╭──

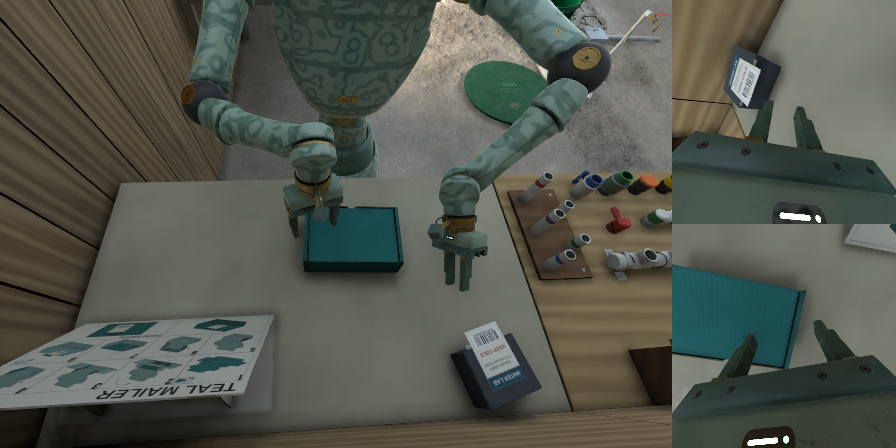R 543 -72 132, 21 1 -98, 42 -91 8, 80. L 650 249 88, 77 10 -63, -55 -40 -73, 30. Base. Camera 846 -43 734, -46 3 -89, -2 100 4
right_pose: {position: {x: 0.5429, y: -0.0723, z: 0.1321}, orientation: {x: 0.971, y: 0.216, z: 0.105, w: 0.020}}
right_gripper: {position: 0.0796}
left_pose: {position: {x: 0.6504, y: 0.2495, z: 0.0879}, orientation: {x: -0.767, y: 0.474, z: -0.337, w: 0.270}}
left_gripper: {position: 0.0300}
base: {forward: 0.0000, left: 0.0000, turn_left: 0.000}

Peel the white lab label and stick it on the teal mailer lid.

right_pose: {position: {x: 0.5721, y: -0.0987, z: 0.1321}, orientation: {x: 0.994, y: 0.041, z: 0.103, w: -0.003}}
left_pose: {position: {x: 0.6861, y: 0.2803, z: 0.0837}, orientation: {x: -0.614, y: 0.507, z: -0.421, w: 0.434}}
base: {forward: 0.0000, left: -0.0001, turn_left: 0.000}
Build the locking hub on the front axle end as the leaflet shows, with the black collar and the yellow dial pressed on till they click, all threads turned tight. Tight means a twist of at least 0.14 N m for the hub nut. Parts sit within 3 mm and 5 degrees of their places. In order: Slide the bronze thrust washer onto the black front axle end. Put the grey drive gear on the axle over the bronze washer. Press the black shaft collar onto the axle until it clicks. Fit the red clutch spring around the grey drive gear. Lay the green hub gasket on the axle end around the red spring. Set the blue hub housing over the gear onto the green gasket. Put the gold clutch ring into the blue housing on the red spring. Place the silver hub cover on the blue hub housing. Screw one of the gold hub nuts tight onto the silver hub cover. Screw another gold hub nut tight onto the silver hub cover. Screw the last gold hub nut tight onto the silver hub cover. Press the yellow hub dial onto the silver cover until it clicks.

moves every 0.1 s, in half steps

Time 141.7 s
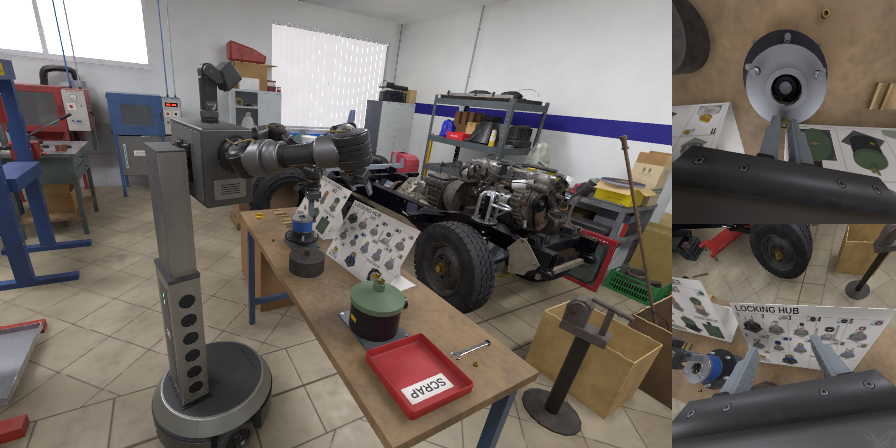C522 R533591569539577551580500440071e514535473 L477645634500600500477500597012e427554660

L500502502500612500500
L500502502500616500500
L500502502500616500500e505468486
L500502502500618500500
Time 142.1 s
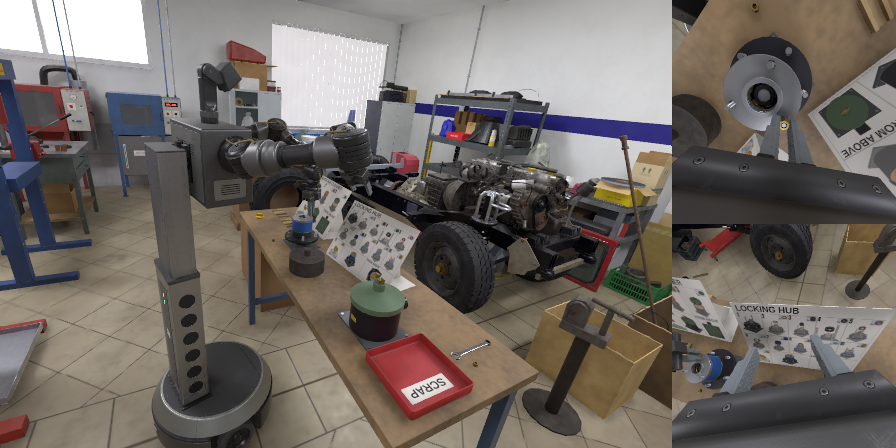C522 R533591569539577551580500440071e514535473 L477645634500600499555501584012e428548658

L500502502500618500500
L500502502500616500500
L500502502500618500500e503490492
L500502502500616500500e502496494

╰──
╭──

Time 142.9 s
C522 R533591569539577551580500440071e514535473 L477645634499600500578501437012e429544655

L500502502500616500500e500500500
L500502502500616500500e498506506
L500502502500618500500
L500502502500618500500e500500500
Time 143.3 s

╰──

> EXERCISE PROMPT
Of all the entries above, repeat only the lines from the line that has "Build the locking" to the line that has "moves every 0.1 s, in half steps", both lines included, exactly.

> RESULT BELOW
Build the locking hub on the front axle end as the leaflet shows, with the black collar and the yellow dial pressed on till they click, all threads turned tight. Tight means a twist of at least 0.14 N m for the hub nut. Parts sit within 3 mm and 5 degrees of their places. In order: Slide the bronze thrust washer onto the black front axle end. Put the grey drive gear on the axle over the bronze washer. Press the black shaft collar onto the axle until it clicks. Fit the red clutch spring around the grey drive gear. Lay the green hub gasket on the axle end around the red spring. Set the blue hub housing over the gear onto the green gasket. Put the gold clutch ring into the blue housing on the red spring. Place the silver hub cover on the blue hub housing. Screw one of the gold hub nuts tight onto the silver hub cover. Screw another gold hub nut tight onto the silver hub cover. Screw the last gold hub nut tight onto the silver hub cover. Press the yellow hub dial onto the silver cover until it clicks.

moves every 0.1 s, in half steps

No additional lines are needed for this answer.